We are glad we have had breakfast as we are in no hurry to return to the lodge. Soon the hunt is on for the black rhino. These rare animals have been poached to near extinction, so it will be something if we find one. Not long after, we head off in a rush and sure enough, there is a lone female black rhino--quite rare indeed and we enjoy a great photo shoot.
We have arrived at our final destination where we will be for 3 days which is very nice as we have moved a lot. The travel between lodges and preserves has been torturous at best...many bad roads and lots of dust. Once we arrive, always it is beautiful, so we put up with the inconvenience.
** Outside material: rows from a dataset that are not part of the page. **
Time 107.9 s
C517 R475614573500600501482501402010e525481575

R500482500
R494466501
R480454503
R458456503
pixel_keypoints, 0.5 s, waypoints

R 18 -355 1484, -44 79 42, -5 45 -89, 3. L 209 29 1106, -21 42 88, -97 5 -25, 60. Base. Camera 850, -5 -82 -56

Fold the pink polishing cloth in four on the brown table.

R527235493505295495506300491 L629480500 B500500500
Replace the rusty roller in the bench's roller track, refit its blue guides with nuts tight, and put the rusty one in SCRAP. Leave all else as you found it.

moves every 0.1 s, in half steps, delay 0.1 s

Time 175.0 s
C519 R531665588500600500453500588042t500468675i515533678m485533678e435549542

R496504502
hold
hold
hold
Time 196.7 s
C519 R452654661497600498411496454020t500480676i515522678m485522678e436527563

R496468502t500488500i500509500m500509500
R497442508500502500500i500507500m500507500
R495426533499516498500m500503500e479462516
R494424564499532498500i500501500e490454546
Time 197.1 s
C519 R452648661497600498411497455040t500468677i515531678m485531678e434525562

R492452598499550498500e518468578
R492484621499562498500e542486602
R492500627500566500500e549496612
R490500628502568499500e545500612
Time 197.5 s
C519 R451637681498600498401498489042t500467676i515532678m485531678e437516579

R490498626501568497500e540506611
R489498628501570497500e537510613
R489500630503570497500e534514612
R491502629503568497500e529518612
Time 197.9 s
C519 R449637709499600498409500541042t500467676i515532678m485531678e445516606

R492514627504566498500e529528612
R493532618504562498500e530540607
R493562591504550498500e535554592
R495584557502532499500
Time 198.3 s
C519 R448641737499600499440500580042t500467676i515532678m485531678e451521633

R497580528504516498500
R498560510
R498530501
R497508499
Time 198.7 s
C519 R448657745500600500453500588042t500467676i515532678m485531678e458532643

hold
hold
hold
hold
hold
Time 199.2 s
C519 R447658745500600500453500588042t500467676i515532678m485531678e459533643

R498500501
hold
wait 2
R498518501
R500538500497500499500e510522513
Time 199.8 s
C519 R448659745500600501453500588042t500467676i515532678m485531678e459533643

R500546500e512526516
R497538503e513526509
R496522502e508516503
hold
Late game drive yesterday in the Maasai Mara brought great rewards after what had been a rather boring time. ( can't believe we are bored with elephants, giraffes and zebras!). As we head back to the lodge, our guide hears something on the radio and takes off at breakneck speed. We are rewarded with 2 female lions, their 7 cubs and a recently killed zebra. The antics of the cubs entertain us all for a long time. In the meantime, the African sunset captivates some of us.
Our long day has a spectacular ending and we are so tired most of us struggle to stay awake through dinner. A good night's sleep and we will be good to go again tomorrow.